April 10th 1471: A long blue gown of velvet
In London, the Lancastrian resistance effort was not going well. The Archbishop summoned anyone loyal to the House of Lancaster to join him at St Paul’s with as many men in harness of their servants and other as they could make. About 600 men joined them.
King Henry was brought out of his lodgings to be paraded around the city. He was preceded by his swordbearer, Lord Sudley, an elderly veteran of the Hundred Year’s war, and a horseman carrying the foxtail emblem of Henry V. Archbishop George Neville had to support Henry for the whole of the procession.
The party followed the customary processional route through the City, from St Pauls through Cheapside, Walbrook then back to St Pauls and the Bishop’s Palace, where King Henry was lodging. The display was intended to inspire men to join the Lancastrian cause, but the ‘Arrivall’ had doubts:
But, truth it is, that the rulers of the city were at the council, and had set men at all the gates and wards, and they, saying by this manner of doing, that the power of the said Henry, and his adherents, was so little and feeble as there and then was shewn, they could thereby take no courage to draw to them, ne to fortify their party, but rather the contrary, for so much as they saw well that, if they would so have done, their might was so little that it was not for them to have once attempted to have resisted the King in his coming, which approached near unto the city, and was that night at St Albans.

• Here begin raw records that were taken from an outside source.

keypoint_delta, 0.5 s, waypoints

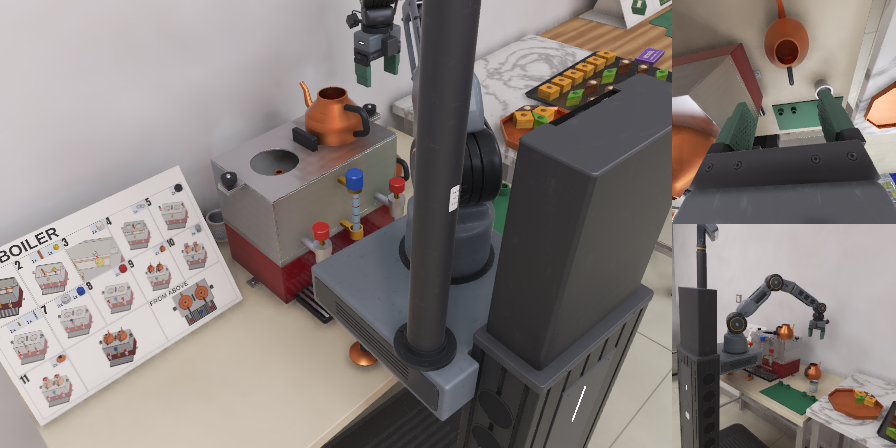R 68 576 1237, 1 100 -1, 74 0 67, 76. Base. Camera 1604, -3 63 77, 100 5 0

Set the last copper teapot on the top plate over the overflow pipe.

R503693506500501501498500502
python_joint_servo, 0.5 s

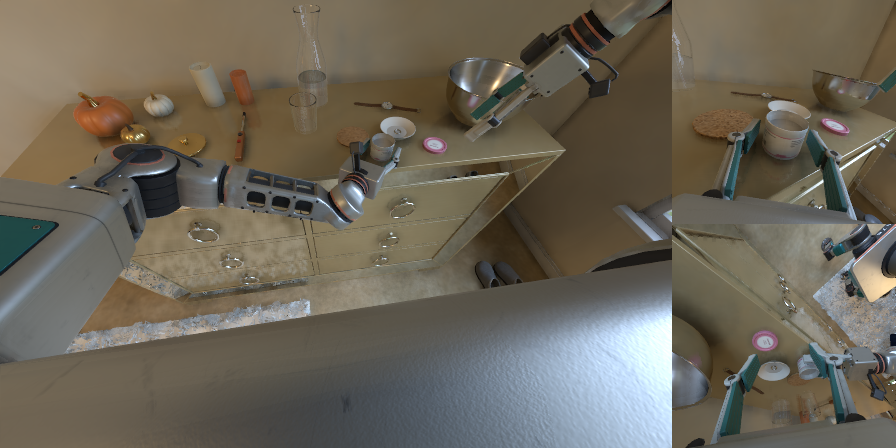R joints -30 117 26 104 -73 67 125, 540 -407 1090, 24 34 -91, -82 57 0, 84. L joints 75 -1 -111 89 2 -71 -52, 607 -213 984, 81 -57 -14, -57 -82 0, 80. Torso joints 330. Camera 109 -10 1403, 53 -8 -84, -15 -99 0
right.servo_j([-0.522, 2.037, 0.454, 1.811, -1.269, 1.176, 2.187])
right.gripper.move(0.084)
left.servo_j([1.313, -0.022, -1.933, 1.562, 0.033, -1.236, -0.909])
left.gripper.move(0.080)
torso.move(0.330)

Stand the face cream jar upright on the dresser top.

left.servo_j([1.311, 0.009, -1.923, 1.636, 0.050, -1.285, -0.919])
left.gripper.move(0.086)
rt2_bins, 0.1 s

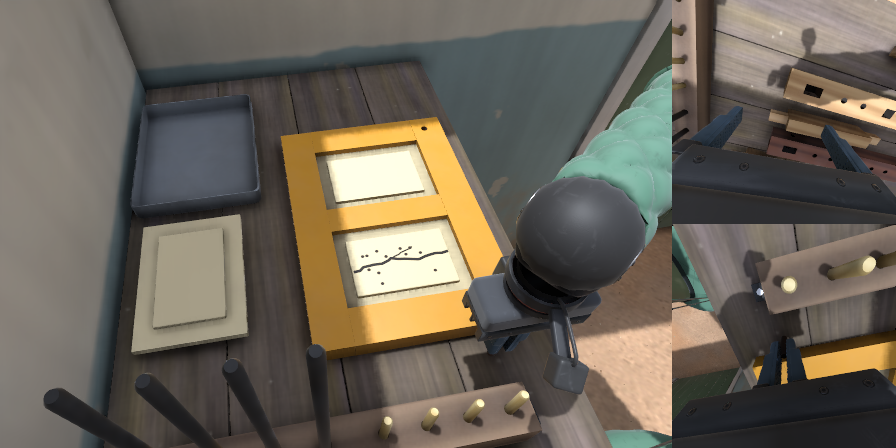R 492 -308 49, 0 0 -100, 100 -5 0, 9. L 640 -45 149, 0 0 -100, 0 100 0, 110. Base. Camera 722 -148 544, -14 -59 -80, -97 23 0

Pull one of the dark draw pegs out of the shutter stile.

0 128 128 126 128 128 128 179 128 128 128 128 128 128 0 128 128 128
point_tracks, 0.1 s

The Great Chronicle of London was even more damning: ‘It was more like a play than the showing of a Prince to win men’s hearts, and by these means he lost many and won right few, and ever he was shown in a long blue gown of velvet he had no more to change with’. They also observed that the sight of King Henry on parade had pleased the citizens of the city in the same way as a fire painted on the wall warmed an old woman.
The Lancastrian omens were not promising.